A vast amount of Data scientist or analyst time revolves around this step cause missing values are always a big issues to data project. All the "NAN" value in this data were not drop at once cause this will affect the data significantly. hence some column "NAN" will be replace by the mean of the column data while some will be drop. For example , the “NAN “ value in the column “country” were replaced with United States(the country with the highest number of Respondents) because dropping all the NAN value in this column will affect the data tremendously, also the NAN value in the column “Salary” were replaced with the average of the salaries.



Exploratory Analysis and Visualization:

Before deep diving into our exploratory analysis and visualization , let’s take a look at our Location Geocoding.

Location Geocoding:

For my final dashboard, I wanted to add a map that shows the developer data in each country. To do that, Tableau needs basic geographic information.
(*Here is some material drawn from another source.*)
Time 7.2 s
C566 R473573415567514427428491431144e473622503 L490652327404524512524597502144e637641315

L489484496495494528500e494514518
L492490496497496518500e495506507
To further retrieve my longitude and Latitude data from each country, I made use of GEOPY, a library in python that takes a country name as input and produce the corresponding longitude and Latitude as output. from our data cleaning we see that United States has the highest number of count value, hence I replace all the row in the country column with data that can not be analyze by geopy to produce Latitude and Longitude with United States.

Exploratory

we needed to ask interesting questions about the survey responses, as this would help to understand what the demographics i.e. country, age, gender, education level, employment level, etc. of the respondents look like.

Country

Let's look at the number of countries from which there are responses in the survey, and plot the 15 countries with the highest number of responses.


It appears the that a disproportionately high number of respondents are from USA & India — which one might expect since these countries have the highest populations (apart from China) .

Gender

Let’s look at the distribution of responses for the Gender. It’s a well-known fact that women and non-binary genders are underrepresented in the programming community, so we might expect to see a skewed distribution here..


Only about 8.5% of survey respondents who have answered the question identity as women or non-binary. This number is lower than the overall percentage of women & non-binary genders in the programming community which is estimated to be around 12%.

Education Level

Formal education in computer science is often considered an important requirement of becoming a programmer. Let’s see if this indeed the case, especially since there are many free resources & tutorials available online to learn to program.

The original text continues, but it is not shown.